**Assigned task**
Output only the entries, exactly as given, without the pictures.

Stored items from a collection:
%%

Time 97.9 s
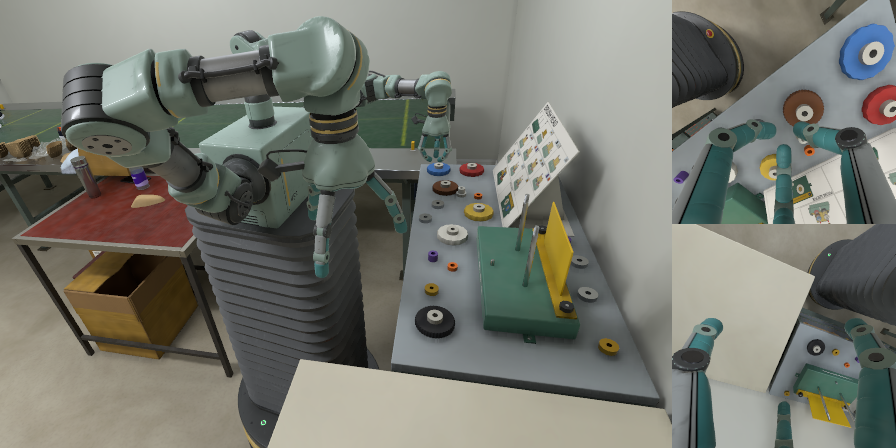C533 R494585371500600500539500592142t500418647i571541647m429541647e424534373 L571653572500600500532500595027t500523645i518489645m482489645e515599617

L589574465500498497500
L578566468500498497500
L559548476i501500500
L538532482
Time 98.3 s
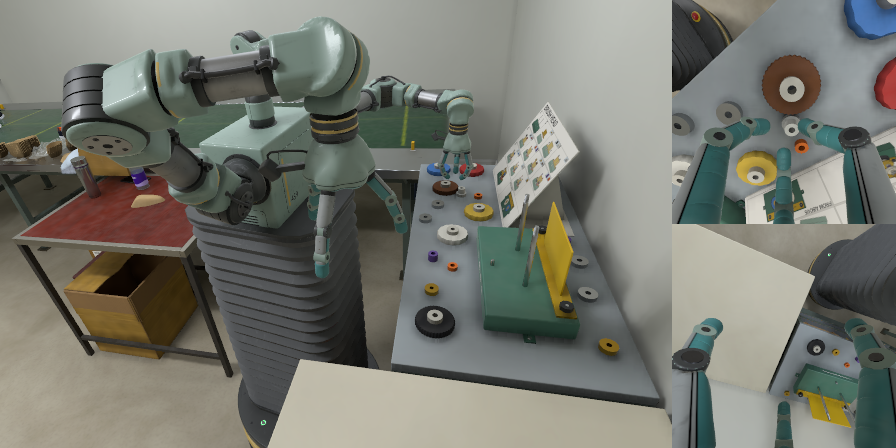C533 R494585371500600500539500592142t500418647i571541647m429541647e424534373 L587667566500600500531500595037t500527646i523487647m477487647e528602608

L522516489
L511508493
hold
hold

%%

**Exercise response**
Time 97.9 s
C533 R494585371500600500539500592142t500418647i571541647m429541647e424534373 L571653572500600500532500595027t500523645i518489645m482489645e515599617

L589574465500498497500
L578566468500498497500
L559548476i501500500
L538532482
Time 98.3 s
C533 R494585371500600500539500592142t500418647i571541647m429541647e424534373 L587667566500600500531500595037t500527646i523487647m477487647e528602608

L522516489
L511508493
hold
hold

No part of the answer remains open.